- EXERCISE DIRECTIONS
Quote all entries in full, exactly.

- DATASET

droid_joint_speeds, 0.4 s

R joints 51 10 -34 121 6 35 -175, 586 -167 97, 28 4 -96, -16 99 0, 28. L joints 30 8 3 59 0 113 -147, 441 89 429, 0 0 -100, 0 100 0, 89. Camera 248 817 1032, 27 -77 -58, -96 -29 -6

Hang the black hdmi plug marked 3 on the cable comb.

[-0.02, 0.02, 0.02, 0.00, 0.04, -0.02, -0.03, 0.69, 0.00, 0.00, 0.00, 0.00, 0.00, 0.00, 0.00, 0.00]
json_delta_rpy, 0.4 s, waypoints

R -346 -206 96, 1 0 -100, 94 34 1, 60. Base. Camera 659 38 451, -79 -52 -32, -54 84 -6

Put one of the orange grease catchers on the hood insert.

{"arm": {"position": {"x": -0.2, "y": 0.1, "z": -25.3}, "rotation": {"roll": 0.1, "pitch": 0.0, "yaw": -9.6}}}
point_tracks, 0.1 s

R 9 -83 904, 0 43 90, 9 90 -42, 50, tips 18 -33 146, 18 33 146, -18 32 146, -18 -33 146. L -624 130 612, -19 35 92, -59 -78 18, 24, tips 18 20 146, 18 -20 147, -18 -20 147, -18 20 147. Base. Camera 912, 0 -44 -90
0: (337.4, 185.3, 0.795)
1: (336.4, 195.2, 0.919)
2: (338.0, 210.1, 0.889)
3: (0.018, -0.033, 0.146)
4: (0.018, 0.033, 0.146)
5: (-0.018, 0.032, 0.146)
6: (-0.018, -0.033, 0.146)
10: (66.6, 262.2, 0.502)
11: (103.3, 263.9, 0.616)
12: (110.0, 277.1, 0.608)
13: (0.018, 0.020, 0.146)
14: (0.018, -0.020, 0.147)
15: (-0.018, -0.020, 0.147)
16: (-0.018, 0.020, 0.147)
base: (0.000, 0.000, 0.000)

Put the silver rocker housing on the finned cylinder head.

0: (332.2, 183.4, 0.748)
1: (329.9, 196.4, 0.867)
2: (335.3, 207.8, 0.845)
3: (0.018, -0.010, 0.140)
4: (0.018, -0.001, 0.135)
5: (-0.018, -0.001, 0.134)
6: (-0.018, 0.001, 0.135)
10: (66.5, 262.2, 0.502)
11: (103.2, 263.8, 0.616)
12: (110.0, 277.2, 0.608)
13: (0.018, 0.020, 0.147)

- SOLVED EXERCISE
droid_joint_speeds, 0.4 s

R joints 51 10 -34 121 6 35 -175, 586 -167 97, 28 4 -96, -16 99 0, 28. L joints 30 8 3 59 0 113 -147, 441 89 429, 0 0 -100, 0 100 0, 89. Camera 248 817 1032, 27 -77 -58, -96 -29 -6

Hang the black hdmi plug marked 3 on the cable comb.

[-0.02, 0.02, 0.02, 0.00, 0.04, -0.02, -0.03, 0.69, 0.00, 0.00, 0.00, 0.00, 0.00, 0.00, 0.00, 0.00]
json_delta_rpy, 0.4 s, waypoints

R -346 -206 96, 1 0 -100, 94 34 1, 60. Base. Camera 659 38 451, -79 -52 -32, -54 84 -6

Put one of the orange grease catchers on the hood insert.

{"arm": {"position": {"x": -0.2, "y": 0.1, "z": -25.3}, "rotation": {"roll": 0.1, "pitch": 0.0, "yaw": -9.6}}}
point_tracks, 0.1 s

R 9 -83 904, 0 43 90, 9 90 -42, 50, tips 18 -33 146, 18 33 146, -18 32 146, -18 -33 146. L -624 130 612, -19 35 92, -59 -78 18, 24, tips 18 20 146, 18 -20 147, -18 -20 147, -18 20 147. Base. Camera 912, 0 -44 -90
0: (337.4, 185.3, 0.795)
1: (336.4, 195.2, 0.919)
2: (338.0, 210.1, 0.889)
3: (0.018, -0.033, 0.146)
4: (0.018, 0.033, 0.146)
5: (-0.018, 0.032, 0.146)
6: (-0.018, -0.033, 0.146)
10: (66.6, 262.2, 0.502)
11: (103.3, 263.9, 0.616)
12: (110.0, 277.1, 0.608)
13: (0.018, 0.020, 0.146)
14: (0.018, -0.020, 0.147)
15: (-0.018, -0.020, 0.147)
16: (-0.018, 0.020, 0.147)
base: (0.000, 0.000, 0.000)

Put the silver rocker housing on the finned cylinder head.

0: (332.2, 183.4, 0.748)
1: (329.9, 196.4, 0.867)
2: (335.3, 207.8, 0.845)
3: (0.018, -0.010, 0.140)
4: (0.018, -0.001, 0.135)
5: (-0.018, -0.001, 0.134)
6: (-0.018, 0.001, 0.135)
10: (66.5, 262.2, 0.502)
11: (103.2, 263.8, 0.616)
12: (110.0, 277.2, 0.608)
13: (0.018, 0.020, 0.147)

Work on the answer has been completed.